JC Superstar
Today is Jimmy Cagney's birthday. He was best as a tough guy in films like Public Enemy, Angels With Dirty Faces, The Roaring Twenties and White Heat, but never liked being typecast and was always trying to break away from such roles, going independent more than once.
He succeeded best at breaking free in a film that by chance I recently watched, Yankee Doodle Dandy. He got to return to his theatrical roots, dancing and (sort of) singing, and, in fact, won his only Oscar.
It's a musical biopic, a genre Hollywood used to be good at but has essentially given up. The story is, of course, highly fictionalized, but the numbers (unlike in some other musicals, such as Cagney's great Footlight Parade) are done in a realistic style and much like the original versions.

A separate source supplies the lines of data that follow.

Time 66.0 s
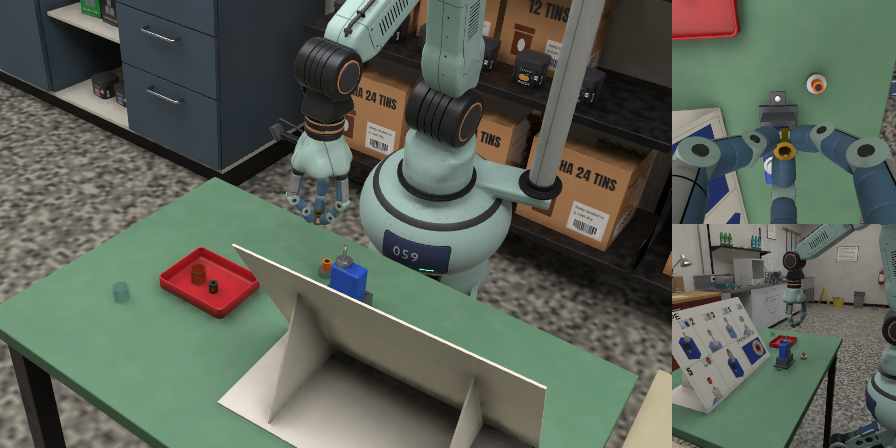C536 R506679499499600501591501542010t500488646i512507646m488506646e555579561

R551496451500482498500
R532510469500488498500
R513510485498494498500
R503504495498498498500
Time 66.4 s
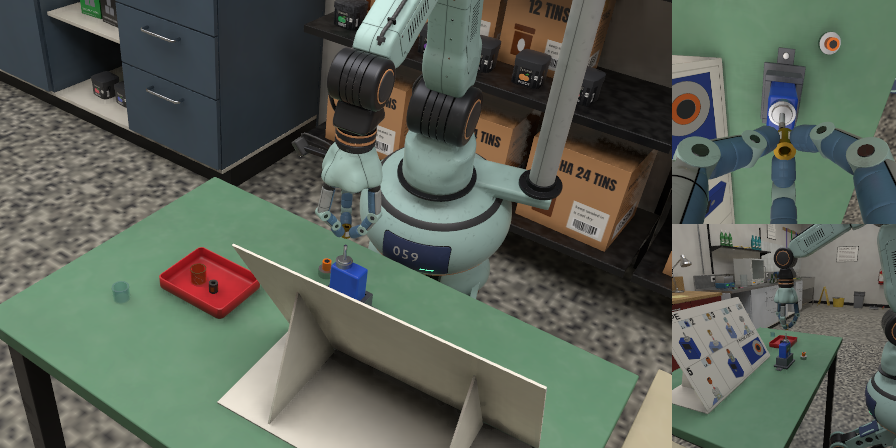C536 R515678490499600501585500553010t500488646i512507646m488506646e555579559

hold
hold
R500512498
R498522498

The only problem I've got, aside from it being overlong (and a bit of a whitewash of a guy who was basically an unpleasant character), is the fact they're doing Cohan songs. Occupational hazard, but really, his stuff doesn't hold up that well--it's corny and sing-songy and would soon enough be replaced by the far superior tunes of Kern, Gershwin, Rodgers and others.
Still, Cagney is a sparkplug who makes his scenes work, no matter how hokey. And it's fun to see him in a role that lets him have this much fun.